Faculty > Andley

Usha P. Andley, Ph.D.

 

Associate Professor, Ophthalmology and Visual Sciences
Assistant Professor, Biochemistry and Molecular Biophysics
(314) 362-7167

B.Sc. Chemistry, Delhi University, Delhi, India (1970); M.Sc. Chemistry, Delhi University, Delhi, India (1972); Ph.D. Biochemistry, Jawaharlal Nehru University, New Delhi, India (1977); Fellow, Biochemistry of the Eye, Harvard Medical School (1977-1979)

Research Area:

Cataract

Research Interests:

Molecular biology of lens epithelial cells and stress proteins

My laboratory studies the biochemical basis of human cataract formation. Several approaches are being used at understanding the function of a-crystallin, a major protein of the lens and a member of the small heat shock protein family of molecular chaperones. This protein, composed of two gene products aA and aB, plays important roles in the lens and other tissues. Mutations in aA and aB-crystallins form the basis of several hereditary cataracts. The laboratory is using gene transfer and knockout models to understand the function of a-crystallin in the lens epithelium. Previously it was thought that aA acted simply as a sink for unfolding proteins in lens fiber cells. However, recent work showed that lens epithelial cultures of aA knockout mice have vastly slower growth and an altered cell cycle distribution, and these findings may explain why the aA null lenses are smaller than controls. It was also found that lens epithelial cells derived from aB null mice transform at a higher rate and demonstrate very much increased proliferation and genomic instability. These new finding indicate that aA and aB may be involved in changing the regulation of the cell cycle. Studies now focus on visualizing DNA synthesizing cells in vivo in the aA and aB knockout mice, and to examine the interaction of aA and aB with cell cycle proteins. These studies use confocal microscopy, flow cytometric and biochemical techniques to study the role of a-crystallin in the cell cycle. Genes encoding GFP-tagged a-crystallin are being introduced into lens epithelial cells. Time-lapse video microscopy can then be used to visualize the protein in living cells. Other studies focus on the role of aA in the cross talk between cell proliferation and apoptosis in the lens epithelium.

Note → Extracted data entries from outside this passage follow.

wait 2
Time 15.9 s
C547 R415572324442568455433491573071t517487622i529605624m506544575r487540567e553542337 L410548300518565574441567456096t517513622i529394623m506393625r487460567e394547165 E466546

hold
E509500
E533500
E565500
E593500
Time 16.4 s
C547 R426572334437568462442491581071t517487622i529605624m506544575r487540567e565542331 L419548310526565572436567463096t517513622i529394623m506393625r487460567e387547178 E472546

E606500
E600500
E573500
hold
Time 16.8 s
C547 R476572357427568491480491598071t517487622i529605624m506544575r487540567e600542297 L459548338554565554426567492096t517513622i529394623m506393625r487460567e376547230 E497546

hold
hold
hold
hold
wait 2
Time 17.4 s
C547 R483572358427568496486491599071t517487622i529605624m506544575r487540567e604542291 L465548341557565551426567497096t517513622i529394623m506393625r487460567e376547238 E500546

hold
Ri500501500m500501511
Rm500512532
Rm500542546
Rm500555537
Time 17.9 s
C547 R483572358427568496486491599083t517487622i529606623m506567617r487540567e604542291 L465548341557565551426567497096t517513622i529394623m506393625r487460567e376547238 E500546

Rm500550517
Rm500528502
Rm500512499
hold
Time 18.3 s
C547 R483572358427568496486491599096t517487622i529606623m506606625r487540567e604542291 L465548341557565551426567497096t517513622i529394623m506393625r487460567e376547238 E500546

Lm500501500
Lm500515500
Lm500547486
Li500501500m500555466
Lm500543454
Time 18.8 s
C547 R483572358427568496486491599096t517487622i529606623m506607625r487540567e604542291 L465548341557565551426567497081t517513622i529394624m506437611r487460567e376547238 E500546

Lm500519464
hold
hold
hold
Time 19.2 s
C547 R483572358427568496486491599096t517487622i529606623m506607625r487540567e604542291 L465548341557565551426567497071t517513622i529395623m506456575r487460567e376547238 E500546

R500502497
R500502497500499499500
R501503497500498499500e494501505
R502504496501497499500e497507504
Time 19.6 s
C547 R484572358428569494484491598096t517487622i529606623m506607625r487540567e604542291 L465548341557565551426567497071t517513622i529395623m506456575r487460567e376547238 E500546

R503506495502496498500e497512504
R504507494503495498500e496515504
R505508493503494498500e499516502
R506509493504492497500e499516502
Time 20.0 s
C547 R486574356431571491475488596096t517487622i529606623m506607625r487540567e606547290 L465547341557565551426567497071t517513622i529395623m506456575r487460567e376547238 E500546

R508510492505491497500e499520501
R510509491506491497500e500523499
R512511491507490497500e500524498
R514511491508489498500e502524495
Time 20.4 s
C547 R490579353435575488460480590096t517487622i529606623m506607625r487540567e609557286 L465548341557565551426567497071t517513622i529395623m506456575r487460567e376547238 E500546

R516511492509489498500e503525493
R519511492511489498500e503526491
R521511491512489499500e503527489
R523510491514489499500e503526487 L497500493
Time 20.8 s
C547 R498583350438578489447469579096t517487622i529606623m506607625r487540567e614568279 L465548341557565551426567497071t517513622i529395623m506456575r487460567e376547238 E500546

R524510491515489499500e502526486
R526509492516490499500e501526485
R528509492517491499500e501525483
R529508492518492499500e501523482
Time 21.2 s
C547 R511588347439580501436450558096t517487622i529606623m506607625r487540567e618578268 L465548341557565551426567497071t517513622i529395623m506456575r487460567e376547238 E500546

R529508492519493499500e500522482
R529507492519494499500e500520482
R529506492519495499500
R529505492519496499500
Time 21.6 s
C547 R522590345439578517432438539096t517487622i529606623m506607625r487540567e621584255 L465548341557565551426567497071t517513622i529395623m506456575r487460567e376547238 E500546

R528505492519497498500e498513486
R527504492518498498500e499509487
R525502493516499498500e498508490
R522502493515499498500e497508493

In a related project, my laboratory is examining the protective phenotype conferred by the expression of this protein in lens epithelial cells, and the effect of specific mutations associated with hereditary cataract on the protective function of a-crystallin. Ongoing studies on the mechanisms of cataract formation are also being pursued through gene chip microarray studies.

Selected Publications:

1. Bai F, Xi JH, Wawrousek, EF, Fleming TP, Andley UP. Hyperproliferationand p53 status of lens epithelial cells derived from aB-crystallin knockout mice. J Biol Chem 2003 278:36876-36886
2. Mackay DS, Andley, UP, Sheils A. Cell death triggered by a novel mutation in the aA-crystallin gene underlies autosomal dominant cataract linked to chromosome 21q. Eur J Hum Genet 2003 11:784-793
3. Xi JH, Farjo R, Ker, TS, Swaroop A, Andley UP. A comprehensive analysis of the expression of crystallin genes in mouse retinas. Mol Vis 2003 9:410-419.
4. Xi JH, Bai F, Andley UA. Reduced survival of lens epithelial cells in the aA-crystallin knockout mouse. J Cell Sci 2003 116:1076-1085.